Extending the debate to the educational sector, Prof Moahi said there should be a total overhaul of the African curriculum to ensure that “the entire education system prepares us for the Fourth Industrial Revolution, and prepares us for the new skills … because digitalization is necessary, it is not a luxury.”
In his contribution, Mr Tapiwa Ronald Cheuka, a Policy Officer of the Africa Union Commission, concentrated on the philosophy of digitalization to be adopted by African countries. He saidglobally, countries were in an era of “datafication” of economic activity and that Africa was not immune from this phenomenon.
According to him, data-driven economies wield a lot of power and produce more than traditional economies.
Therefore, after realizing that there is datafication of economic activity, Africa should put in place data governance policies, considering that data is the foundation of digital transformation and the digital economy.

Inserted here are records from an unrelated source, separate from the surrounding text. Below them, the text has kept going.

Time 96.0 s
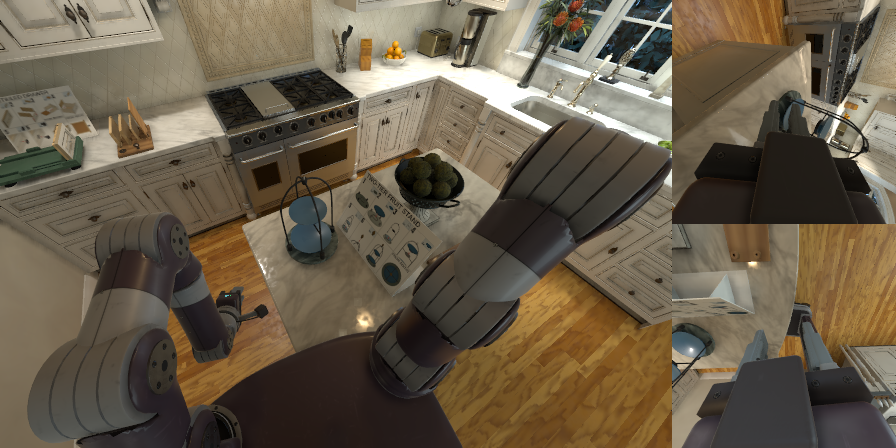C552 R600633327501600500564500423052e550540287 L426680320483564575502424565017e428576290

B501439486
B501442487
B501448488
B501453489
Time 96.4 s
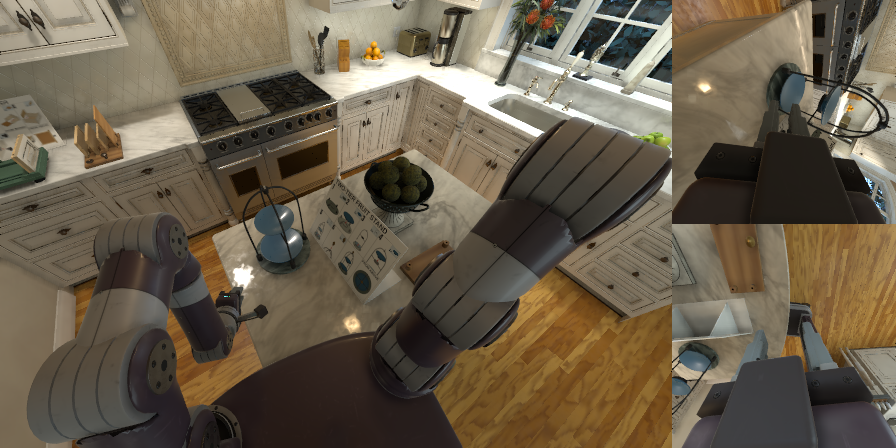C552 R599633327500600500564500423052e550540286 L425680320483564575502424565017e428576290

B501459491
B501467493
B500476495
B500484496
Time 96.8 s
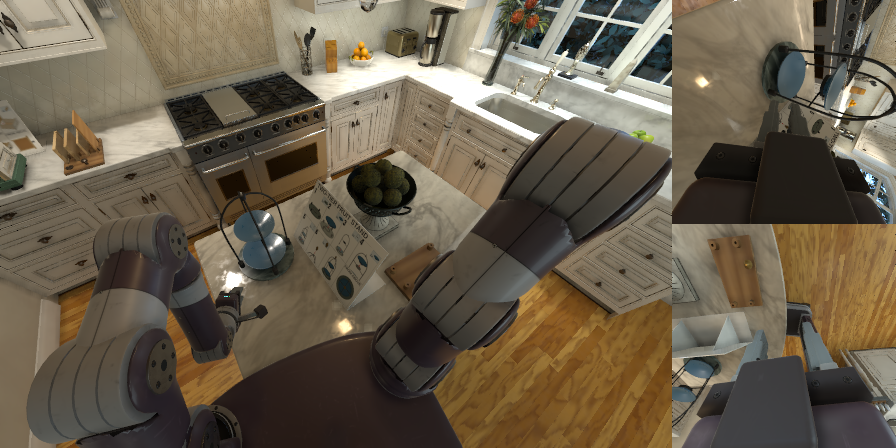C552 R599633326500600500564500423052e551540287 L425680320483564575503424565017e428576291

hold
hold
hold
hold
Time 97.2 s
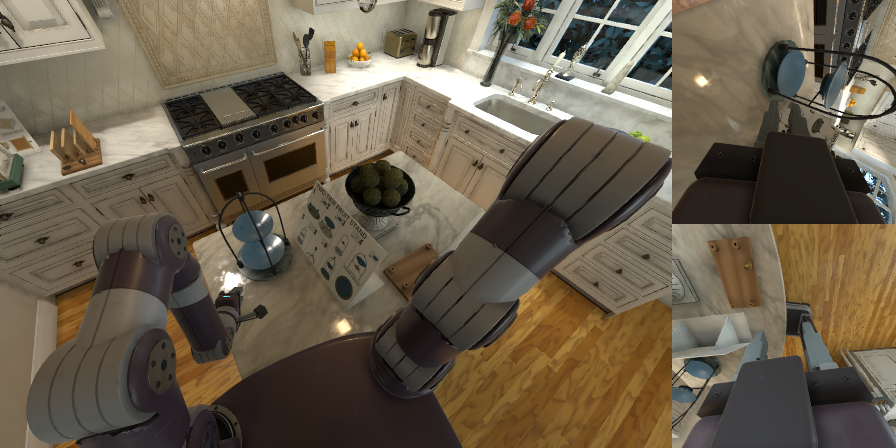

Mr Cheuka looked at the digital governance models implemented elsewhere in the world, and said the Asian model, for example, “sees data in terms of sovereignty” and as a national security issue.
The American model, he said, also “guards and sees data as something of national interest” and that the dominance of some American companies in the global space and also in digitalizing their economy, means “there is more free flow of data”.

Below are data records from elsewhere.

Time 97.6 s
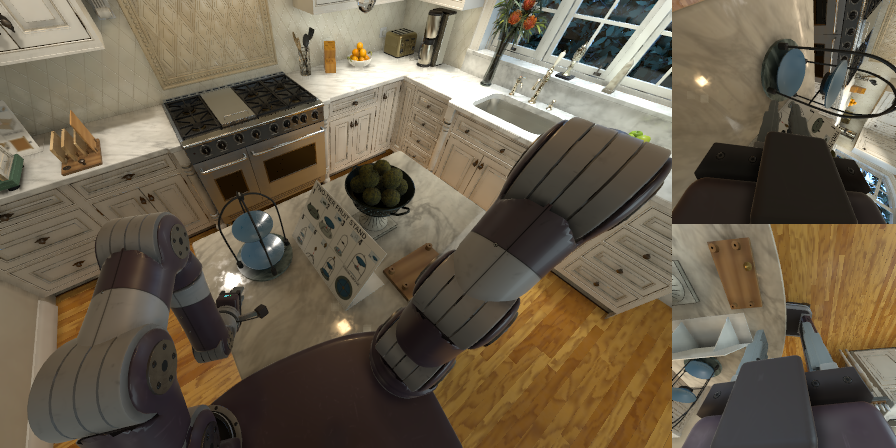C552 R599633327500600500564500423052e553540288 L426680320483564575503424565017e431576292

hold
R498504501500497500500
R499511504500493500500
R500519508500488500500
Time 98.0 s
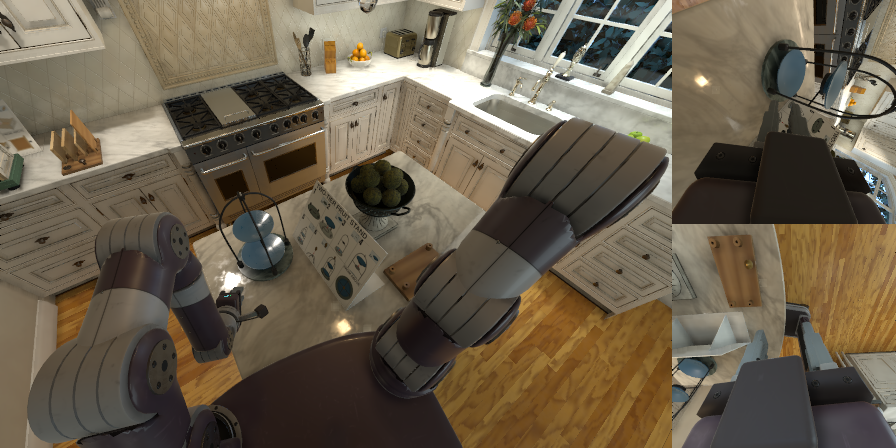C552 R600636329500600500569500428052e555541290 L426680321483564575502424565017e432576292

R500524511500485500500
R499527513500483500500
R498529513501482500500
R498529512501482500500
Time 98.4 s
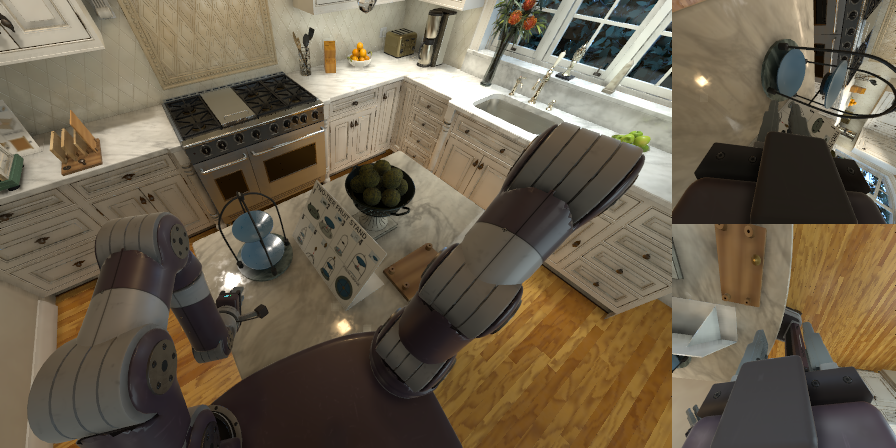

The European model, on the other hand, is from a perspective where data is seen as a fundamental human right. As such the Europeans protect personal data at a deeper level.
“Africa should therefore find a balanced model that suits our unique environment,” Mr Cheuka said. “We should identify our priorities because we can’t adopt a free flow of data in the economy and think it will favor us at the end of the day. This is because our cultural background, economic history, and social background have to fit into the kind of policies we adopt.”

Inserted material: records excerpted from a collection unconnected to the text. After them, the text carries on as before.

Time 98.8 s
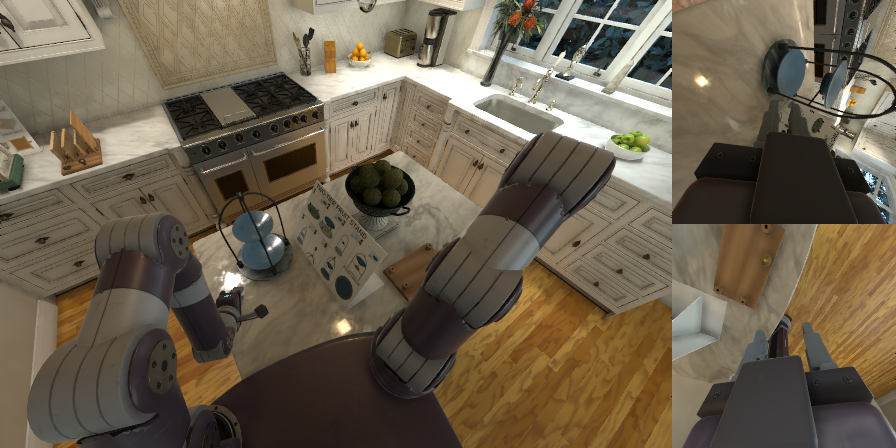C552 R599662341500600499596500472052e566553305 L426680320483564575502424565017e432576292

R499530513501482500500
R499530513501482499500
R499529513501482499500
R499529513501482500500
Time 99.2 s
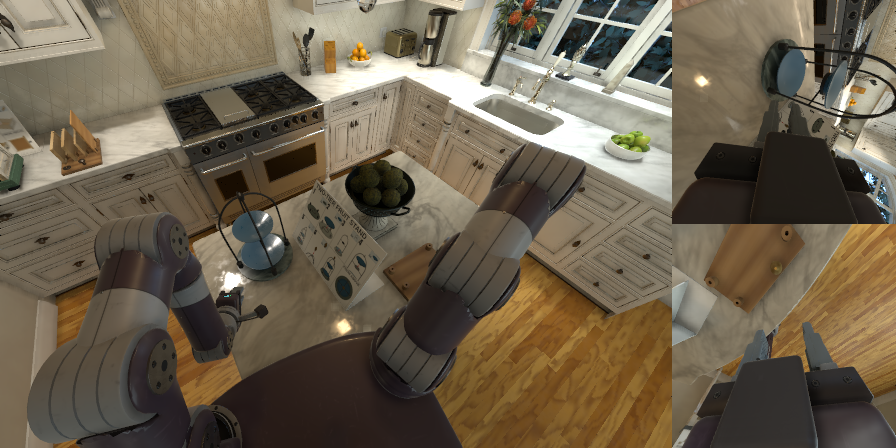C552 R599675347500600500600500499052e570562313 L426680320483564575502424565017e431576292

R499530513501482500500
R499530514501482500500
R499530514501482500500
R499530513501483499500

He urged Africa to create data value chains to drive the digital economy, which in turn should drive wealth generation to develop the continent. In doing this, the continent should however adopt a regional approach which, to him, is a more sensible way than going it alone.
Bringing the SessionThree discussion to a close, Dr Charles Nguykonye, theDirector of Peace Builders Without Borders, regretted that although young Africans are creative and they are at the center of the digitalization policies of their respective countries, they mostly use the opportunity for digitalization for entertainment purposes, and this, in the end, is counter-productive.
To him, digitalization has a more serious mission than entertainment, and the youth of Africa should see it as such.
Beyond the youths, Dr Nguykonye said, one of the difficulties militating against digitalization was the political culture in Africa where, especially in Francophone countries, the adoption of national development plans were treated no more than adopting party manifestoes and so are done on party lines.
According to him, the conversation should move to how African countries develop policies for the long term, and how long-term plans such as digitalization are sustained.